«Христос пришел не для того, чтобы создать еще одну религию, но чтобы предложить общение любви каждому человеку». Такие слова часто звучат в Тэзе, и я думаю, это одна из трагедий христианства — что оно стало еще одной из религий в ряду других. Человечество с религиозной точки зрения можно разделить на две огромные части. Одна восходит, как мне кажется, к архаическим религиям, и особенно к Индии, где все — едино, где все в конце концов становится единством: в священной вселенной все поглощается некоей мировой утробой, как соляная кукла морем — если воспользоваться привычным для такого мышления образом. И есть другая часть, скорее «семитская», ее представляют иудаизм и ислам: Бог на небесах, человек на земле, они не могут по–настоящему общаться, но Бог дал Свой закон, и человек должен следовать этому закону, слушая Слово Божие. И мне думается, что христианство удивительно, когда утверждает, что человек и Бог едины «нераздельно» и «неслиянно» (таково определение Великого Вселенского Собора IV века): духовное наследие Индии как бы подчеркивает слово «нераздельно», а духовность «семитской» части поддерживает слово «неслиянно».

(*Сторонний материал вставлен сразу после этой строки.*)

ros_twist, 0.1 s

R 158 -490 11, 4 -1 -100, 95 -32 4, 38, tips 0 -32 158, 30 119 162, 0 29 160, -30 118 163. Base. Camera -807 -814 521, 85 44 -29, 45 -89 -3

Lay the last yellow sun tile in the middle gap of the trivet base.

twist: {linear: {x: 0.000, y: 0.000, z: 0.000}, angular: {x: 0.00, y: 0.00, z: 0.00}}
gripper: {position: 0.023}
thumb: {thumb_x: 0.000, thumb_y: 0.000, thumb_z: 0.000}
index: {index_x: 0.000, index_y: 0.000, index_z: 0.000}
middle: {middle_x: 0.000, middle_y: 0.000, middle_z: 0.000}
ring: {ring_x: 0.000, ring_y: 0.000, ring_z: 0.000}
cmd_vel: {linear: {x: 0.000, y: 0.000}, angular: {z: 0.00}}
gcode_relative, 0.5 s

Это невероятный синтез. Это тайна, которую открывает Бог, ибо Христос — не океан, где все растворяется, не одиночество в небе, но тайна общения, тайна любви; Он — самое наиполнейшее единство и в то же время — самое полное различие. И человек призван жить в этой сопричастности, в этом единстве и этой неповторимости: те, кто соединены со Христом, составляют одно существо, они не разделены, как острова одиночества, и в то же время Христос каждого встречает неповторимым образом. Дух Святой сходит в Пятидесятницу, когда все ученики собраны вместе, и языки Его пламени разделяются: они почиют на каждом из них, освящая каждого в его уникальности, открывая бесконечное пространство творческой свободы. Вот почему христианин может любить образы единства из духовной культуры Индии, и он может любить тайну Бога всецело потустороннего, как в иудаизме и исламе, — сочетая то и другое. Это невероятно.

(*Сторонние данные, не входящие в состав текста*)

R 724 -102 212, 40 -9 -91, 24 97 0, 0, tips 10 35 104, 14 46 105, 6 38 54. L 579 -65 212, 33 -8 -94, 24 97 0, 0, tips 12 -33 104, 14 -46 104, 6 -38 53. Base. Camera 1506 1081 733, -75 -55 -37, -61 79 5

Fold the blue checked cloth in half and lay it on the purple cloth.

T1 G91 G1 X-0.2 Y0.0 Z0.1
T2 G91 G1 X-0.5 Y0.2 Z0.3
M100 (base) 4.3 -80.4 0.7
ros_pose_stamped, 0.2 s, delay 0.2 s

Это напоминает мне эпизод из воспоминаний одного миссионера, опубликованных в Москве в 1917 году. Миссионер рассказывает, как он оказался среди буддистов на границе Сибири и Монголии. В конце концов он начал ими восхищаться и полюбил их безмерно. Он так восхищался их мудростью, что говорил: «Я не дерзаю их крестить». А потом, продолжая размышлять, добавлял: «Весь вопрос в том, чтобы помочь им открыть глаза, потому что они тут с закрытыми глазами, внутри себя, в совершенной внутренней полноте, где все — в единстве. Но если бы они могли, сохраняя эту внутреннюю силу, открыть глаза, чтобы увидеть другого, это было бы настоящим христианством». Вот в чем суть проблемы: тем, кто живет в замкнутом внутреннем мире, помочь открыть глаза на другого; а тем, кто утверждает полную трансцендентность Бога, помочь понять, что, если Бог полностью запределен, Он может выйти за пределы Своей Собственной запредельности, чтобы быть с нами, стать человеком, одним из нас, жить среди нас и всех нас сделать Своими и тогда то, что Бог во Христе принял образ человека, позволяет нам Духом Святым увидеть каждое человеческое лицо в свете Бога.
Среди сомнений современности
В то же время христианство должно вобрать в себя все идеи, все вопрошания, всю критику со стороны современного атеизма, ибо он разрушает идолов. Христос — это как алмаз с тысячью граней. Он — единство в полноте всего Божественного и всего человеческого, так что все поиски Бога во всех религиях и все исследования человека в русле всевозможных форм гуманизма — включая сюда и те, что называют себя «атеистическими» — открывают нам разные грани тайны Христа. Наше христианство должно быть «богочеловеческим», если воспользоваться дорогим для русской религиозной философии выражением. А в «богочеловечности» хватит места как для всех исследований человека со стороны современного гуманизма или антигуманизма, открытых для Бога, так и для всех поисков Божества, предпринятых разными нехристианскими мудрецами и мистиками, открытых для человека. Все это находит свое место в той неделимой Церкви, которую мы призваны провозглашать, приоткрывать, являть ибо она уже здесь, она уже ощутима в Тэзе.
Тайна, которая питает общество и культуру
На Западе христианская вера часто отождествляется с моралью или социальными обязательствами типа благотворительности, а духовная сторона, мистическая жизнь, которые являются самой сердцевиной веры, к сожалению, не осознается. Драма современного христианства заключается в том, что на него сильно повлияло мышление несколько марксистского типа. Само христианство в этом неповинно, но создается впечатление, что христиане слишком тянутся к периферии, забывая центр, сердце. Пока они устремлялись к периферии, пришли захватчики и попытались завоевать их сердце: это безличные мистики, мистики азиатские.